Business Combinations– We account for business combinations under the purchase method of accounting. The application of this method of accounting requires the use of significant estimates and assumptions in the determination of the fair value of assets acquired and liabilities assumed in order to properly allocate purchase price consideration between assets that are amortized, accreted or depreciated from those that are recorded as goodwill. Our estimates of the fair values of assets acquired and liabilities assumed are based upon assumptions that we believe to be reasonable.
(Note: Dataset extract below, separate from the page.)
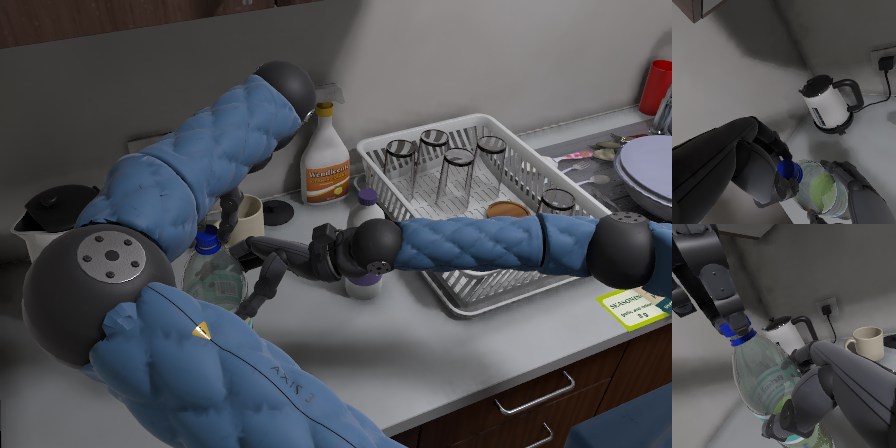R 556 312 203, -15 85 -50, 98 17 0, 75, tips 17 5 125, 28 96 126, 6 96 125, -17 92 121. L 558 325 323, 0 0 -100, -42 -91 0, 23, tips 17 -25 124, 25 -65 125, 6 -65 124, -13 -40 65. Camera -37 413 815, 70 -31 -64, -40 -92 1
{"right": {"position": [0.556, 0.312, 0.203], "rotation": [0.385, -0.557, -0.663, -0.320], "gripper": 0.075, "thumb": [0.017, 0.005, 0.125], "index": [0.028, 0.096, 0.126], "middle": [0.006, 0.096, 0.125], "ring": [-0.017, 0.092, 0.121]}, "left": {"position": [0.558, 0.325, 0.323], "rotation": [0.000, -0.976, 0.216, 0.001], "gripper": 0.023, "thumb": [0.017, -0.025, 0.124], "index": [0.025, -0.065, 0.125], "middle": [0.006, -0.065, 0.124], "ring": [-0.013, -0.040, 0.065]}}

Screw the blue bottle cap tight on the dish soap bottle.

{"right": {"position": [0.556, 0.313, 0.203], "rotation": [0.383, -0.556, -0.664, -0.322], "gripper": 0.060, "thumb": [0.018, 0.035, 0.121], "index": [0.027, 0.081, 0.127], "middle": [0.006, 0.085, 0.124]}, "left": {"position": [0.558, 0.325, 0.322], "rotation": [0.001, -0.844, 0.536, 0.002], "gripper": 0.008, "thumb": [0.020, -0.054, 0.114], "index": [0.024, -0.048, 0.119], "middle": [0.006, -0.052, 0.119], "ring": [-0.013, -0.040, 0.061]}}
Fair Value of Debt Securities– Another material estimate is the calculation of fair values of the Corporation’s debt securities. For most of the Corporation’s debt securities, the Corporation receives estimated fair values of debt securities from an independent valuation service, or from brokers. In developing fair values, the valuation service and the brokers use estimates of cash flows, based on historical performance of similar instruments in similar interest rate environments. Based on experience, management is aware that estimated fair values of debt securities tend to vary among brokers and other valuation services.

NET INTEREST INCOME

The Corporation’s primary source of operating income is net interest income, which is equal to the difference between the amounts of interest income and interest expense. Tables II, III and IV include information regarding the Corporation’s net interest income for the three-month and nine-month periods ended September 30, 2021 and 2020. In each of these tables, the amounts of interest income earned on tax-exempt securities and loans have been adjusted to a fully taxable-equivalent basis. Accordingly, the net interest income amounts reflected in these tables exceed the amounts presented in the consolidated financial statements. The discussion that follows is based on amounts in the related Tables.

Three-Month Periods Ended September 30, 2021 and 2020

For the three-month periods, fully taxable equivalent net interest income was $19,751,000 in 2021, which was $216,000 (1.1%) higher than in 2020. Interest income in the third quarter was $21,365,000 which was $639,000 lower in 2021 as compared to 2020, while interest expense was lower by $855,000 in comparing the same periods. As presented in Table III, the Net Interest Margin was 3.59% in 2021 as compared to 3.57% in 2020, and the “Interest Rate Spread” (excess of average rate of return on earning assets over average cost of funds on interest-bearing liabilities) increased to 3.46% in 2021 from 3.40% in 2020. The average yield on earning assets of 3.89% was 0.13% lower in 2021 as compared to 2020, and the average rate on interest- bearing liabilities of 0.43% in 2021 was 0.19% lower.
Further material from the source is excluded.